By Marzia Varutti, The Boydell Press, £60, ISBN 978-1-84383-888-3
For the last decade no discussion about growth and development in the world’s museums could long ignore China.
New museums were said to be popping up like mushrooms, exactly how many no one seemed quite sure; Chinese buyers, for whom money appeared to be no object, were appearing in foreign auction houses, snapping up objects from eclectic shopping lists; governments and their museums all over the world buzzed around offering advice, exhibitions and training, keen to open the doors to exhibitions of Chinese treasures which had long been denied to their public.
China is, in Marzia Varutti’s words “a buoyant country spinning spectacularly ahead”.
Frenetic activity
It is this rapidly changing world that Varutti sets out to capture in Museums in China, the fruit of field research carried out from 2003 to 2008 and then in 2012.
Her visits coincided with what was, and remains, a period of frenetic activity for Chinese museums.
She must at times have felt as though she was trying to nail jelly to the wall but the result is a book which gives a very real sense of the driving forces behind China’s museum upsurge and the environment in which museums staff carry out their work.
If accurate statistics on the number of museums in China have been hard to come by, it’s probably because they have been so busy building there has been little time to count.
According to a recent article in The Economist, China had just 25 museums when the Communist Party took control of the country in 1949.
Today, well, what is the figure today? The State Administration of Cultural Heritage says China aims to have 3,000 museums by 2015 but that target appears to have already been overtaken.
According to the Chinese Museums Association, by the end of 2012, China, going like the proverbial stream train, already had 3,866 museums. In that year alone 451 new museums had opened their doors to the public. More than one a day.
Despite reports that the engine of growth and development in China’s museums has begun to slow, these are impressive figures. But remember that China has a population of more than a billion so that’s about one museum for every 380,000 people, about a third of the figure in the developed world.
It’s easy to see why this desire to challenge the US, in terms of numbers of buildings and square metres of gallery space, worries some directors who see this state-driven policy as unsustainable.

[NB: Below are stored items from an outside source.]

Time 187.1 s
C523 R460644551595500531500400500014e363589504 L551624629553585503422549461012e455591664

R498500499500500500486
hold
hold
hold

China, they fear, lacks the objects and staff with the professional skills to fulfil the demand and the potential generated by this dramatic growth.
So why, besides this rather diversionary competition with the US, are museums so important to 21st century China?
Varutti quotes Hung Chan-tai of Hong Kong University: “A public museum in China is seldom about the past. It is about the current image of the party and how the party wants itself to be seen.”
Chinese material heritage
Museums offer a deceptively neutral space in which Chinese material heritage, be it drawn from imperial collections or revolutionary memorabilia, can be used time and time again to uphold and strengthen the legitimacy of political authority. Narrative, the stories objects can be made to underpin, is all.
Whether or not you have been to China to witness the museum explosion for yourself, there’s much to learn from Varutti’s detailed and readable study.
True, the book has something of the flavour of a doctoral thesis: the Development of Museums in China with a special study of the representation of ethnic minorities in Chinese museums.
And there were gaps which it would be good to see filled – the management structure in individual museums, the way in which new initiatives were promulgated and coordinated across such a huge country, the working relationship between the state authorities and the new private galleries and museums.
But these were minor niggles. Something bigger seemed to be missing. Looking again at the inevitable black and white photographs, I suddenly realised that I had no real feeling for visitor experience at the average Chinese museum.
I fear that in many cases, especially away from the showpieces on the beaten track, it may be more than a little dull. Here, as Varutti warns, exhibits are likely to support the increasingly obsolete state narratives based on patriotism, historical materialism, socialism and revolution.
Please form an orderly queue by the door.